In this manner, the red, green, and blue beams of which the amount of light is controlled are projected onto the projection lens 16 to form unit pixels, and form an image on a screen on which M × N pixels are arranged.

The foregoing is merely illustrative of a preferred embodiment of the present invention and those skilled in the art to which the present invention pertains may make modifications and changes to the present invention without changing the subject matter of the present invention.

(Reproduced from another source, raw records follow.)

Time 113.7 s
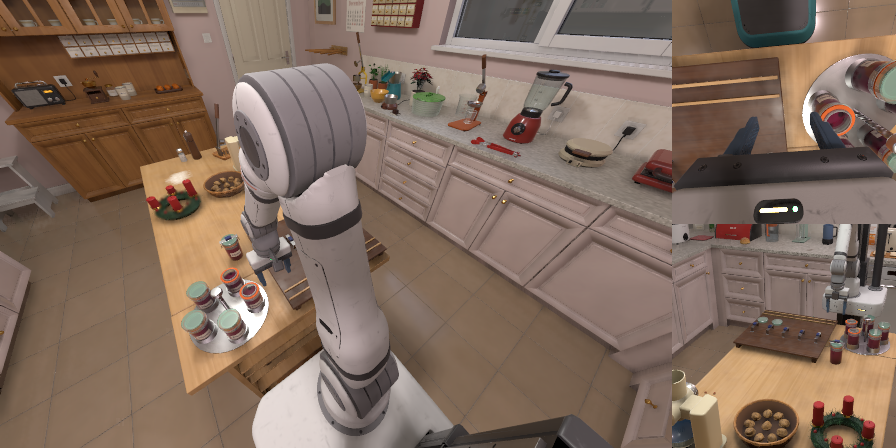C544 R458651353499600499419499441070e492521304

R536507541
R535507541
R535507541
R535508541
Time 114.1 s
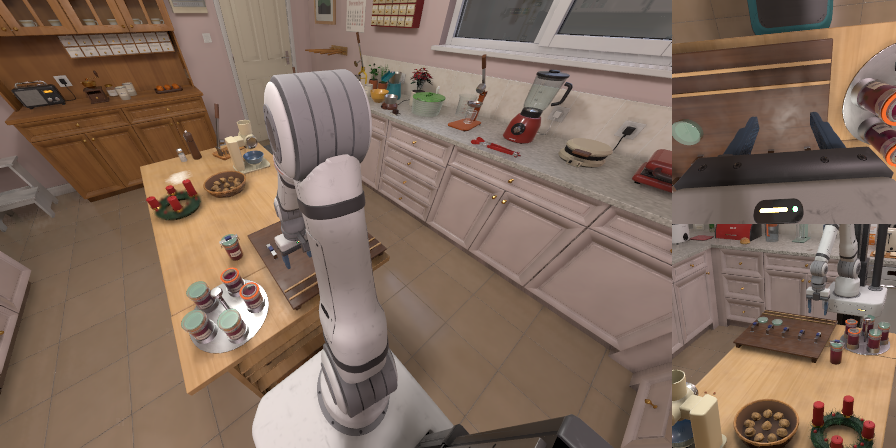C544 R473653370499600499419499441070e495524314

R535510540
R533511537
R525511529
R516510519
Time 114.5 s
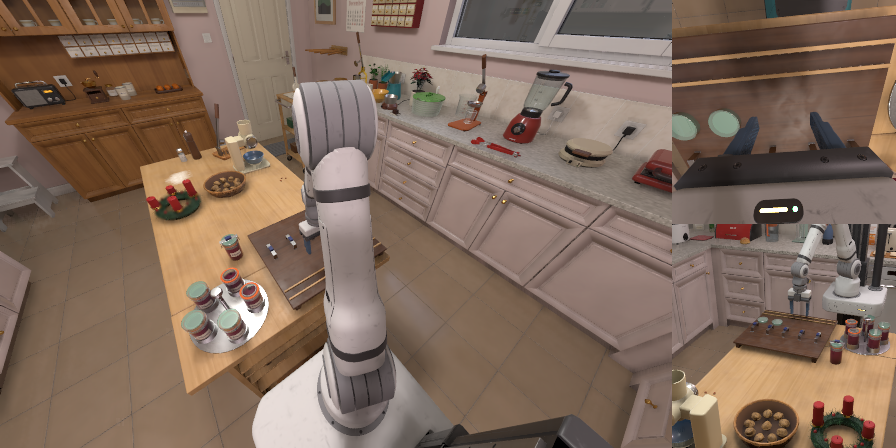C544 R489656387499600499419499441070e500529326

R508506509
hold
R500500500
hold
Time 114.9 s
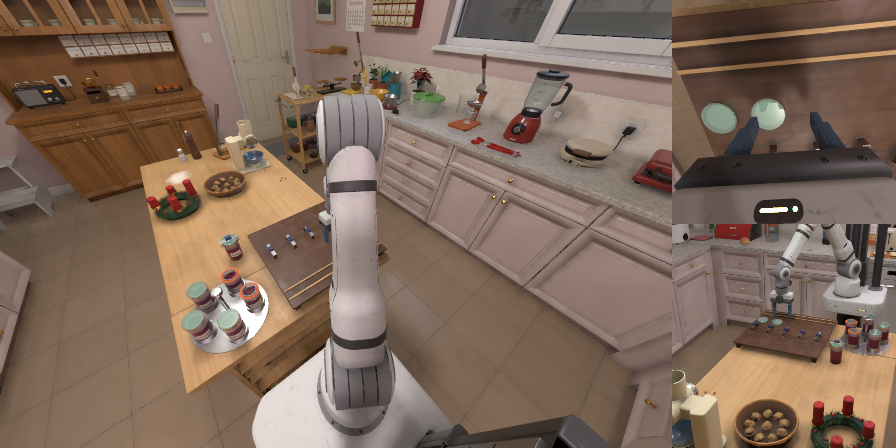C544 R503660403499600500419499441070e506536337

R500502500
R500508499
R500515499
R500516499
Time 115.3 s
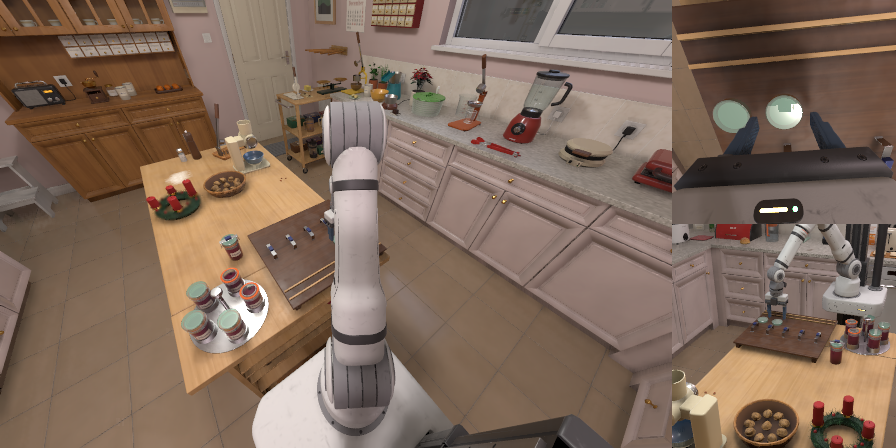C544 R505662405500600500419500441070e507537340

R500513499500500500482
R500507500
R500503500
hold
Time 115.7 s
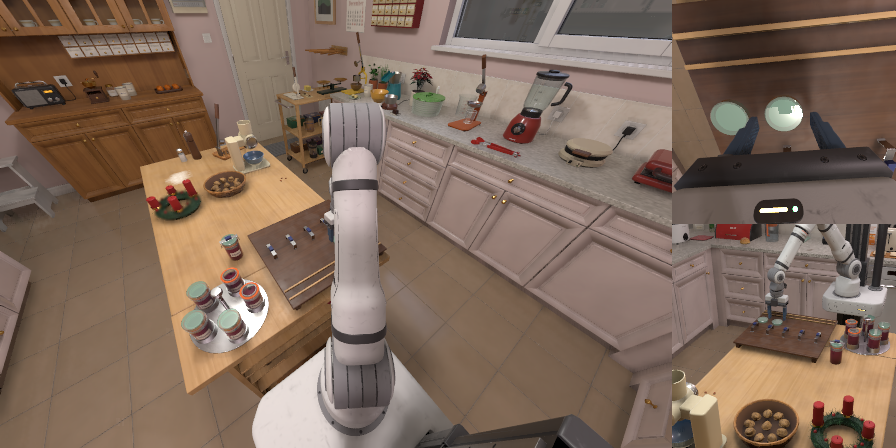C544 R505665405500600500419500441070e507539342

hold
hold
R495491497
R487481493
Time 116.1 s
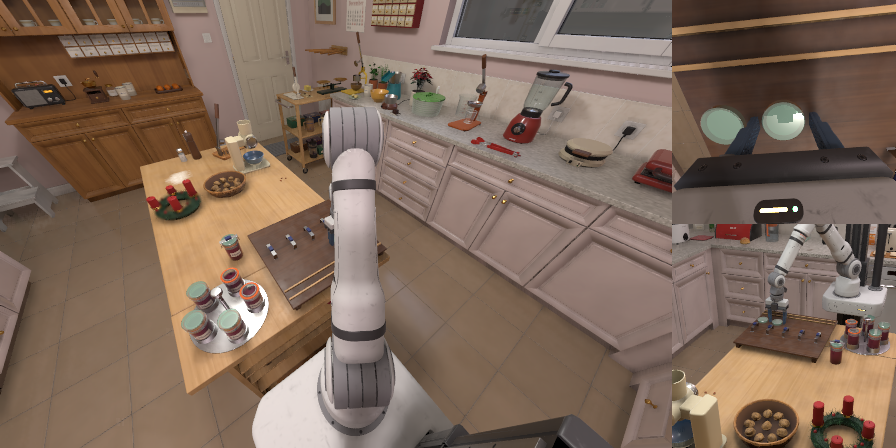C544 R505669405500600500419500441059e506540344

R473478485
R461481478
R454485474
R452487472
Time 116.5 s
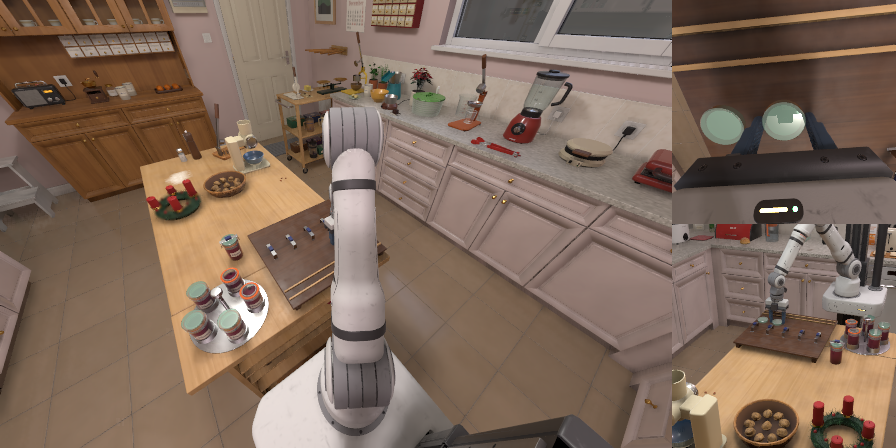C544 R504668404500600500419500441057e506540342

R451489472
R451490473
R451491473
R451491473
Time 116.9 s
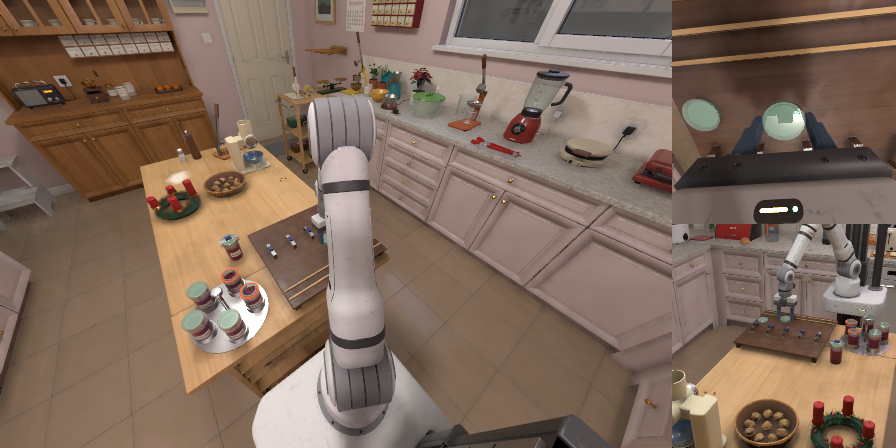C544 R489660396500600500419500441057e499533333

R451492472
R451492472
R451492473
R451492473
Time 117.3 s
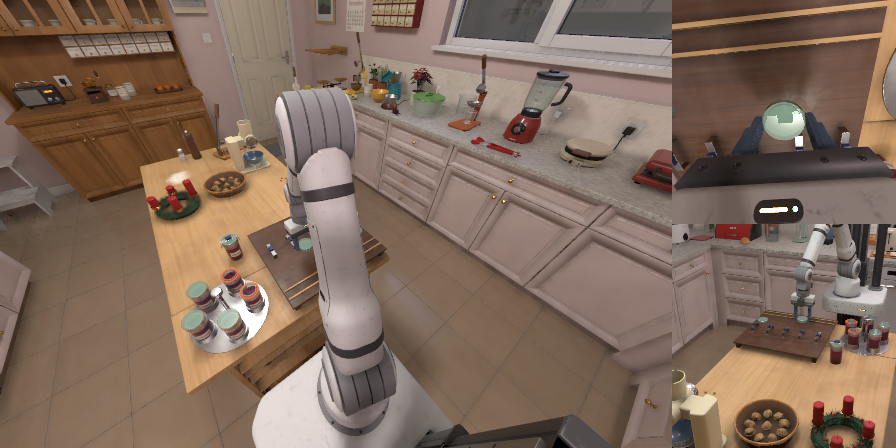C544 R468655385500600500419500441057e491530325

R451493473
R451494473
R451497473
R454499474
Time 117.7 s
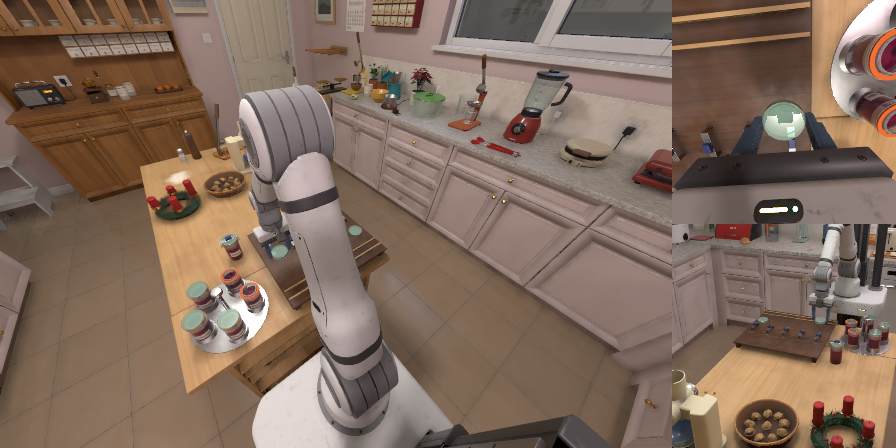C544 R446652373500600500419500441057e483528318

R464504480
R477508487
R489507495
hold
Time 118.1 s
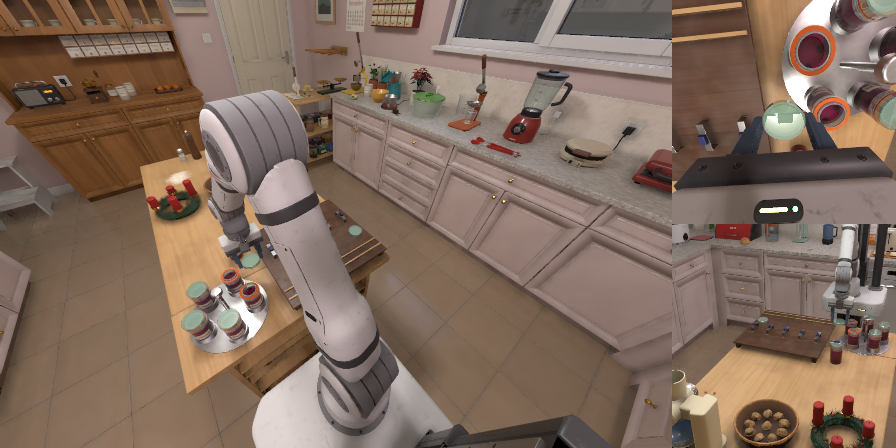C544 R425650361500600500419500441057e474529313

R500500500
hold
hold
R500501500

Therefore, according to the present invention, even if the inclined dichroic filter is arranged to change the incident angle due to the optical system configuration, the coating material is continuously coated so that the change of the incident angle can be corrected according to the wavelength despite the change of the incident angle. This effectively separates the main beam, resulting in an improvement in color uniformity on the screen.

Claims (1)

Inclined dichroic filter coated with a light source that emits light, selectively reflecting or projecting the light emitted from the light source according to the wavelength, the coating material is continuously adjusted to vary the reflectance and transmittance according to the incident angle, the gradient dike An optical path control device (AMA) for modulating a main beam reflected or projected by the roic filter according to an applied electrical signal, and a projection stop and projection lens for projecting light modulated by the optical path control device (AMA) onto a screen And an optical system of a projection type image display device using AMA.